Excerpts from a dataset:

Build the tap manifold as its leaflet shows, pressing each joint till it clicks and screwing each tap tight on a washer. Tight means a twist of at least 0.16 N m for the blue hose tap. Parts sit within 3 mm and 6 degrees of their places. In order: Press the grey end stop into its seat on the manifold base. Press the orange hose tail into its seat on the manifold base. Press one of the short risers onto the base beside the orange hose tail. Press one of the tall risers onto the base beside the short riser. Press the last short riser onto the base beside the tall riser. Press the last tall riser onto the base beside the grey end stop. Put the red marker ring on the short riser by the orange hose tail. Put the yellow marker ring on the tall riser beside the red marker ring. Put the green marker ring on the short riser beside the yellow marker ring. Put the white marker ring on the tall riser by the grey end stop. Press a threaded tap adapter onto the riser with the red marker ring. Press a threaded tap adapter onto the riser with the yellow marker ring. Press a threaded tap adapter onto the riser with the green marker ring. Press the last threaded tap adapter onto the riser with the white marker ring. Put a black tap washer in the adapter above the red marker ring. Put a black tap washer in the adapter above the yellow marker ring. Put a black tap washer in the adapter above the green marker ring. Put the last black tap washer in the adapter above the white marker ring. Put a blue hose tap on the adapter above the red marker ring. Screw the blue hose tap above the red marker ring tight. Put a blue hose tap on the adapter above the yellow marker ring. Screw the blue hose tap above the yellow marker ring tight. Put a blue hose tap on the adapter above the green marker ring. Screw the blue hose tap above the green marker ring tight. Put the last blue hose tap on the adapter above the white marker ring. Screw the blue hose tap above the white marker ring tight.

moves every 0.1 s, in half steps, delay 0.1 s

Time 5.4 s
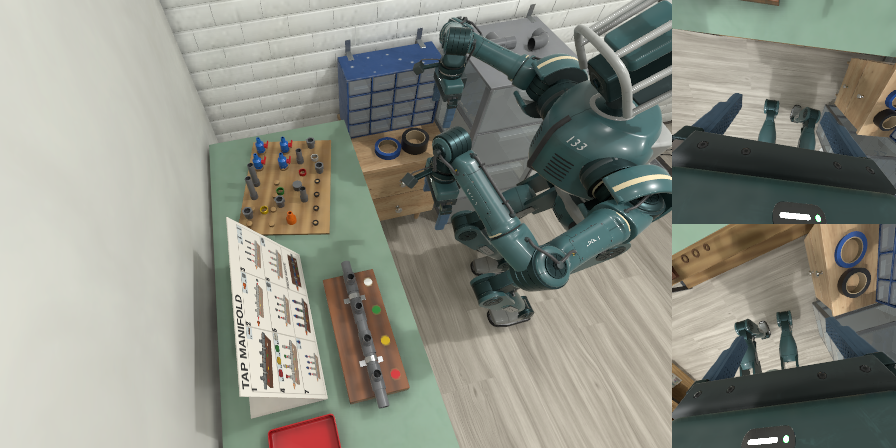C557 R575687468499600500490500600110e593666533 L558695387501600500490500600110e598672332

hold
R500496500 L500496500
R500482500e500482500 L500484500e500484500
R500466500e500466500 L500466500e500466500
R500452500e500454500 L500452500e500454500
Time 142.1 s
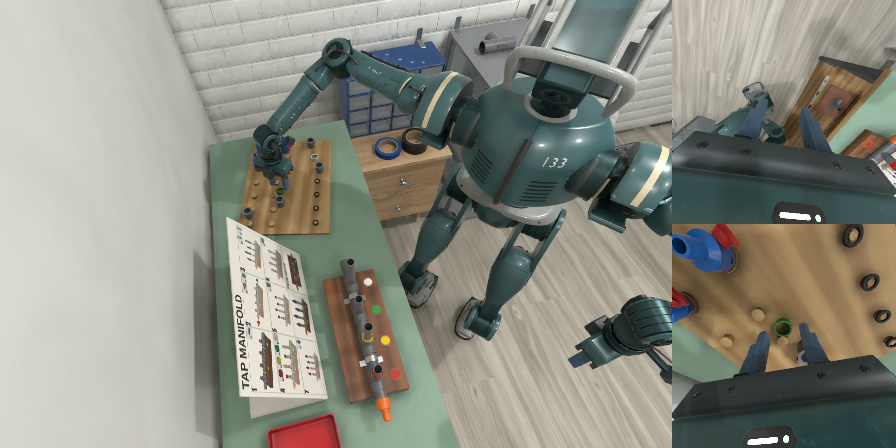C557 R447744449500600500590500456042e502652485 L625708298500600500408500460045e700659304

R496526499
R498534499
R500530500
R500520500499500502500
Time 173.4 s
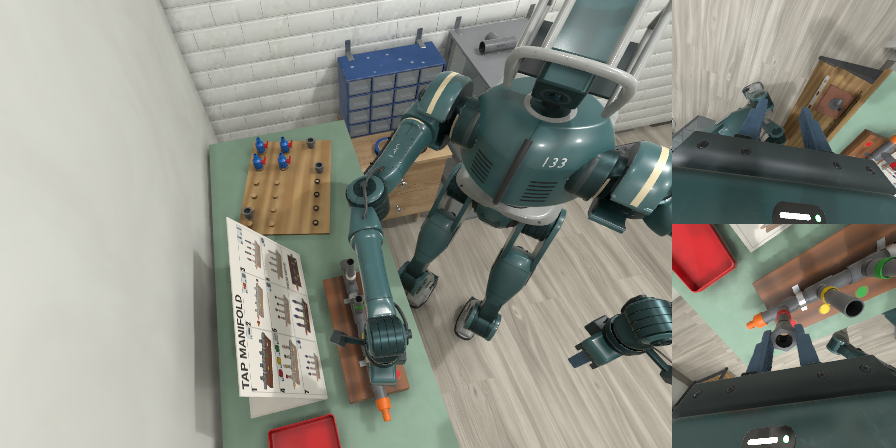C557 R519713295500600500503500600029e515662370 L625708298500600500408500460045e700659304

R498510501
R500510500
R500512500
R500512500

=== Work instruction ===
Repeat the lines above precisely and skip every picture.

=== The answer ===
Build the tap manifold as its leaflet shows, pressing each joint till it clicks and screwing each tap tight on a washer. Tight means a twist of at least 0.16 N m for the blue hose tap. Parts sit within 3 mm and 6 degrees of their places. In order: Press the grey end stop into its seat on the manifold base. Press the orange hose tail into its seat on the manifold base. Press one of the short risers onto the base beside the orange hose tail. Press one of the tall risers onto the base beside the short riser. Press the last short riser onto the base beside the tall riser. Press the last tall riser onto the base beside the grey end stop. Put the red marker ring on the short riser by the orange hose tail. Put the yellow marker ring on the tall riser beside the red marker ring. Put the green marker ring on the short riser beside the yellow marker ring. Put the white marker ring on the tall riser by the grey end stop. Press a threaded tap adapter onto the riser with the red marker ring. Press a threaded tap adapter onto the riser with the yellow marker ring. Press a threaded tap adapter onto the riser with the green marker ring. Press the last threaded tap adapter onto the riser with the white marker ring. Put a black tap washer in the adapter above the red marker ring. Put a black tap washer in the adapter above the yellow marker ring. Put a black tap washer in the adapter above the green marker ring. Put the last black tap washer in the adapter above the white marker ring. Put a blue hose tap on the adapter above the red marker ring. Screw the blue hose tap above the red marker ring tight. Put a blue hose tap on the adapter above the yellow marker ring. Screw the blue hose tap above the yellow marker ring tight. Put a blue hose tap on the adapter above the green marker ring. Screw the blue hose tap above the green marker ring tight. Put the last blue hose tap on the adapter above the white marker ring. Screw the blue hose tap above the white marker ring tight.

moves every 0.1 s, in half steps, delay 0.1 s

Time 5.4 s
C557 R575687468499600500490500600110e593666533 L558695387501600500490500600110e598672332

hold
R500496500 L500496500
R500482500e500482500 L500484500e500484500
R500466500e500466500 L500466500e500466500
R500452500e500454500 L500452500e500454500
Time 142.1 s
C557 R447744449500600500590500456042e502652485 L625708298500600500408500460045e700659304

R496526499
R498534499
R500530500
R500520500499500502500
Time 173.4 s
C557 R519713295500600500503500600029e515662370 L625708298500600500408500460045e700659304

R498510501
R500510500
R500512500
R500512500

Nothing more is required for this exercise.